Two "chatbots" -- programmes designed to simulate conversation between humans -- had been set up to practise and develop trading skills.
Soon after the programmes started negotiating with each other, they developed their own simplified version of English which quickly became incomprehensible to the researchers supervising them.
This sobering development is a long way along the technological scale from the innovations in personal protective equipment and health monitoring described in our feature on wearable technology in our September 2017 issue of IOSH Magazine. But the advances in cheap computing power and connectivity that make possible mass production of those sensor-based protective systems are also propelling the development of machines that learn and act on their learning.
AI too could offer great potential for making humankind safer, but it could also threaten unexpected consequences whose risks outweigh the benefits.
The physicist Professor Stephen Hawking warned in 2014 that AI would be likely to "take off on its own, and redesign itself at an ever-increasing rate". It's very hard to predict where such intelligence, linked to manufacturing capability or control systems, might end up.
To stop systems we set up to protect us deciding we are expendable for the greater good, we will need robust precautions. Ensuring they don't start conversing in languages we can't understand is not enough -- though it's not a bad place to start.
The problem is that scientists and industry are often more focused on pushing the boundaries of what is technologically possible than on defending the rest of us against the potential unintended consequences. That task is left to governments, which may not always have sufficient grasp of the implications of the scientific developments they are supposed to regulate.
In the US, there were celebrations among safety campaigners a few years ago when the National Institute for Occupational Safety and Health was awarded $5m (£3.1m) by the Obama administration for research into the workplace risks associated with nanomaterials. But that sum seemed small beer compared with the $1.5bn (£900m) a year the government was pumping into non safety-related nanotechnology research.

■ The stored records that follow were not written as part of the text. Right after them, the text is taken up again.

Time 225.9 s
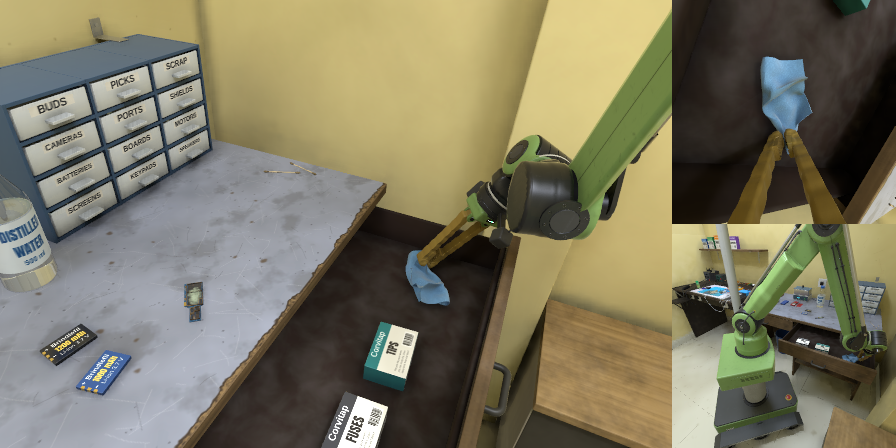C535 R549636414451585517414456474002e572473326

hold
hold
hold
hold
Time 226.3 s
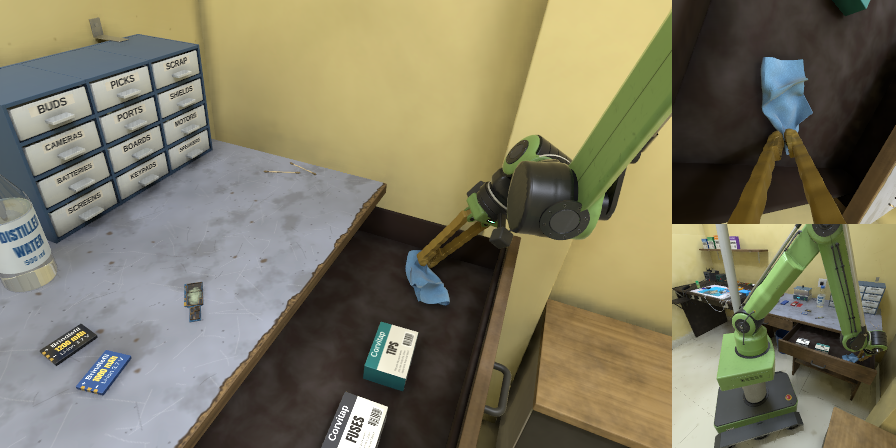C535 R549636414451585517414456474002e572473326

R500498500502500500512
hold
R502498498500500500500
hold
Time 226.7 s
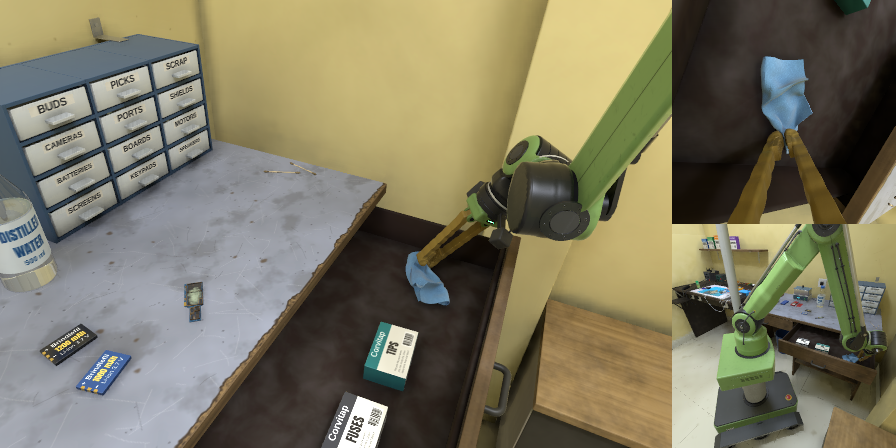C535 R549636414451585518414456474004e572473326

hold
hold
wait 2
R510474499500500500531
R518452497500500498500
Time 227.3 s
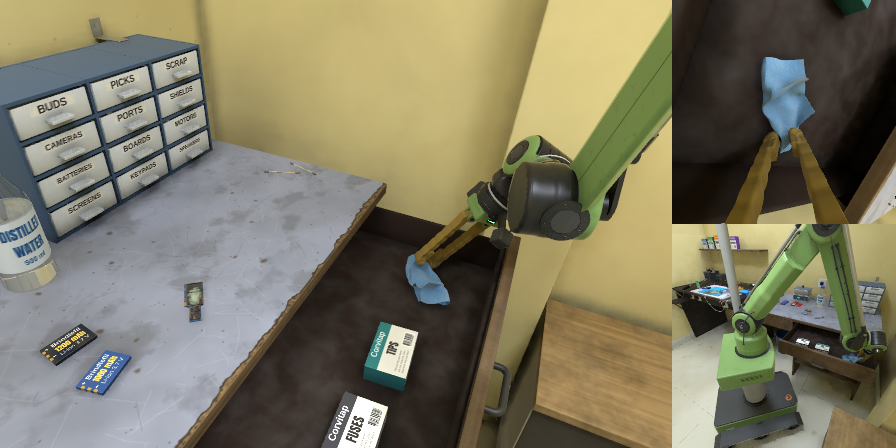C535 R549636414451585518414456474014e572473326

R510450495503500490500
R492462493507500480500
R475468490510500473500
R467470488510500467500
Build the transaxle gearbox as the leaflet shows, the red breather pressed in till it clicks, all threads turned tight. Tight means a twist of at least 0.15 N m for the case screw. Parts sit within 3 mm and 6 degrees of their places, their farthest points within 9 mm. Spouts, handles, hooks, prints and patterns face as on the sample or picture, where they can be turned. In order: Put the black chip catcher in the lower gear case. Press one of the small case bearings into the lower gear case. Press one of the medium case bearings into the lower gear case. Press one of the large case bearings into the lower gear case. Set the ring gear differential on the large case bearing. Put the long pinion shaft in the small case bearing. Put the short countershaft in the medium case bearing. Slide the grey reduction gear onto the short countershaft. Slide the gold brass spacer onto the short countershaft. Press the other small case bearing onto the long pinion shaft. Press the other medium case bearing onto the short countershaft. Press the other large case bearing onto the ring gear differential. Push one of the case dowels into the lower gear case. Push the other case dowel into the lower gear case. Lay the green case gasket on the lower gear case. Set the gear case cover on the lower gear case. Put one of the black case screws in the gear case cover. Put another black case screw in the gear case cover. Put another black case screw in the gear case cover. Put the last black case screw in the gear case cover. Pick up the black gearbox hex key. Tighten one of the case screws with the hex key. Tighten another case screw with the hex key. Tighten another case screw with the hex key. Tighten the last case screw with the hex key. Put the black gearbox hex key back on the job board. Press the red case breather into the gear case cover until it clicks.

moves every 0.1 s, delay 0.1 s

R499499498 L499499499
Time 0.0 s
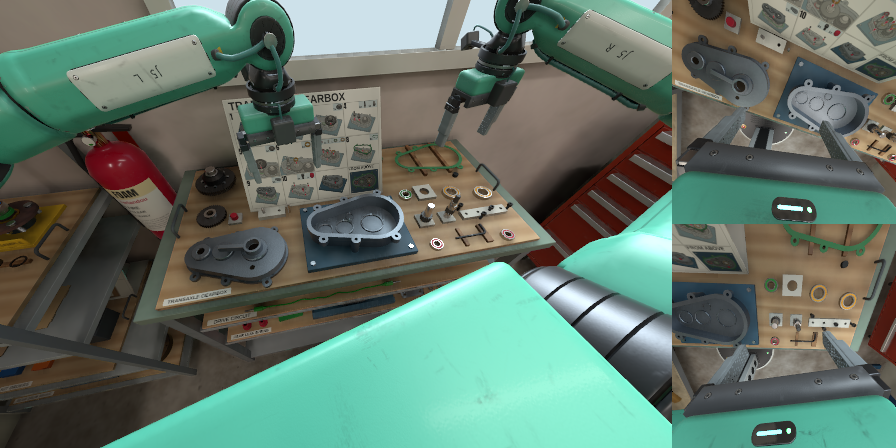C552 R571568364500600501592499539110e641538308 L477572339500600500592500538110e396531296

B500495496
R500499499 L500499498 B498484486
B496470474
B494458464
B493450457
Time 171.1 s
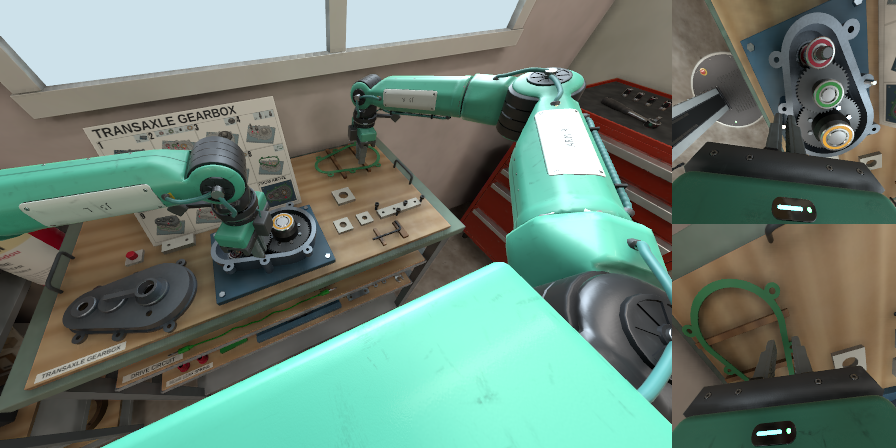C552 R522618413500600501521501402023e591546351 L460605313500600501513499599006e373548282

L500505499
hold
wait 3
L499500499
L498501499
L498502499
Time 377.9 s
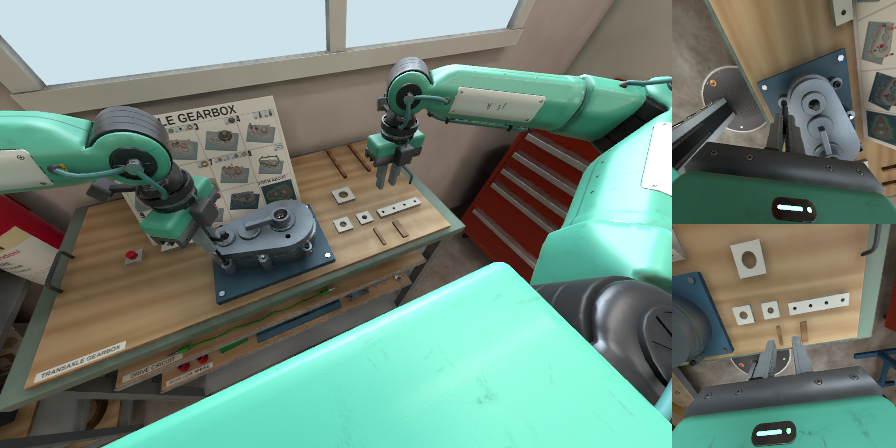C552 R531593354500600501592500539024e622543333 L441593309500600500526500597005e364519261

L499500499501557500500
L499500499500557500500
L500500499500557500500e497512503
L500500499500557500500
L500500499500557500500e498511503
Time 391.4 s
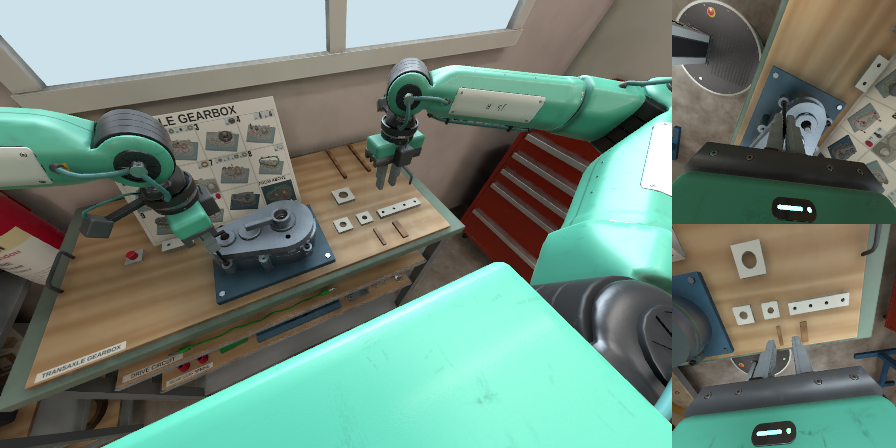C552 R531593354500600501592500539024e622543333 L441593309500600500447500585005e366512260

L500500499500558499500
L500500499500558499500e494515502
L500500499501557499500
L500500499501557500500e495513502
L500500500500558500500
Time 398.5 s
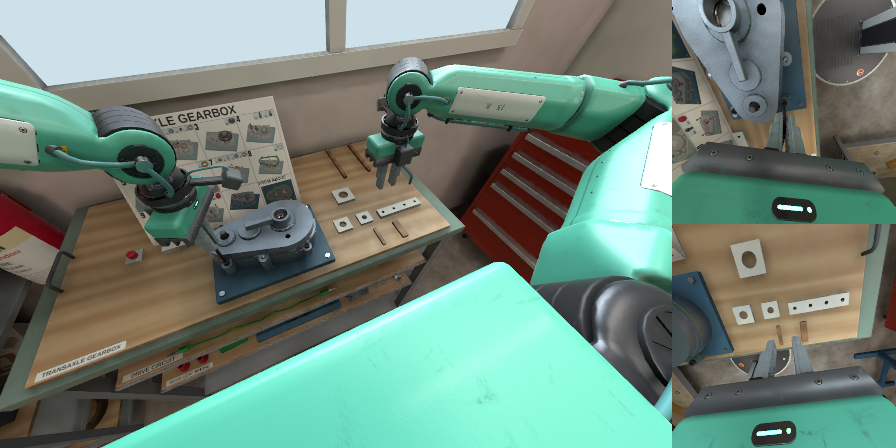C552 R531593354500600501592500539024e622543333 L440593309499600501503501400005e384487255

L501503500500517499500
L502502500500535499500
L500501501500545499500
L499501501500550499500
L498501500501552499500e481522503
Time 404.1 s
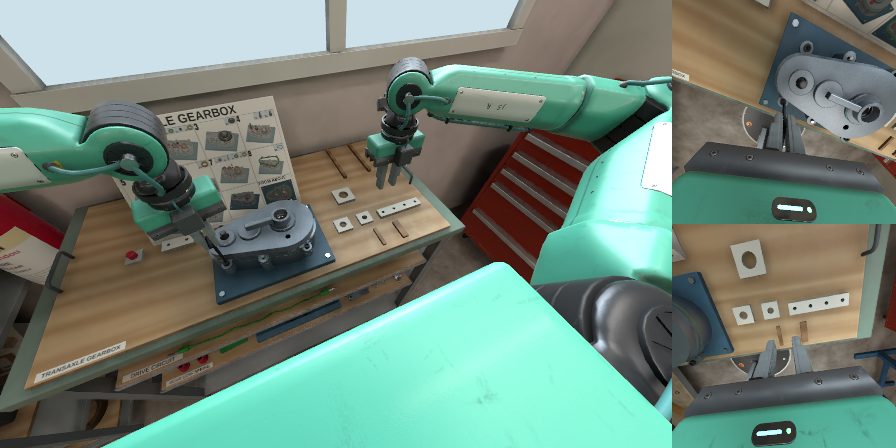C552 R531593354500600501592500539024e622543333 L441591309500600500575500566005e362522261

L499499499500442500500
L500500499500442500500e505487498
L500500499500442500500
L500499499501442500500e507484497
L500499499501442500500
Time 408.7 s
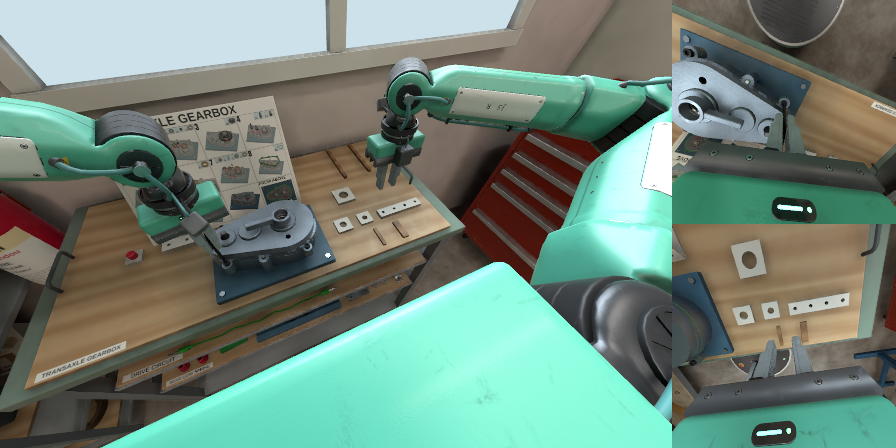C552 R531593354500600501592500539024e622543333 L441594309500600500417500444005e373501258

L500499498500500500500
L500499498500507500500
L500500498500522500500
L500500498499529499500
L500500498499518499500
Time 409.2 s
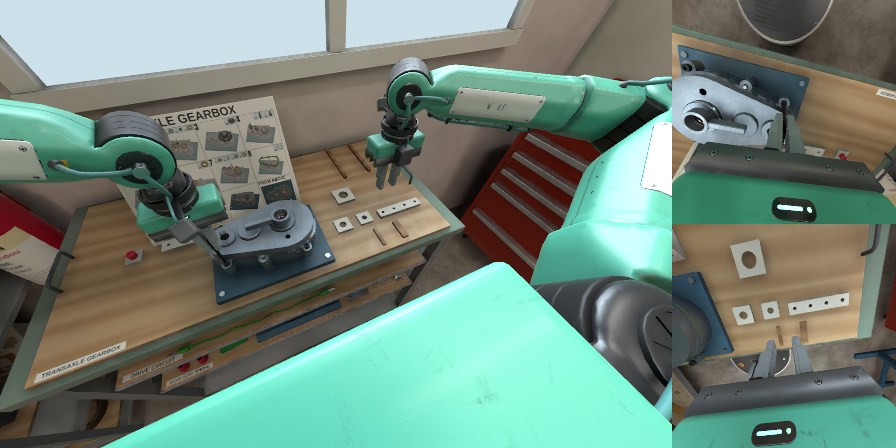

Nanoparticles are small enough to pass through the body's defences such as the skin, the lungs and the blood-brain barrier. Some are a fraction of the size of welding fume particles; their widespread use in manufacturing would necessitate new levels of workplace control.
The author Ray Kurzweil has argued that our brains grasp the future in a linear fashion and struggle to anticipate exponential change. So the next decades may bring technological changes we find almost unimaginable. It would be comforting to know that somewhere smart people are imagining the attendant hazards and ways to control them.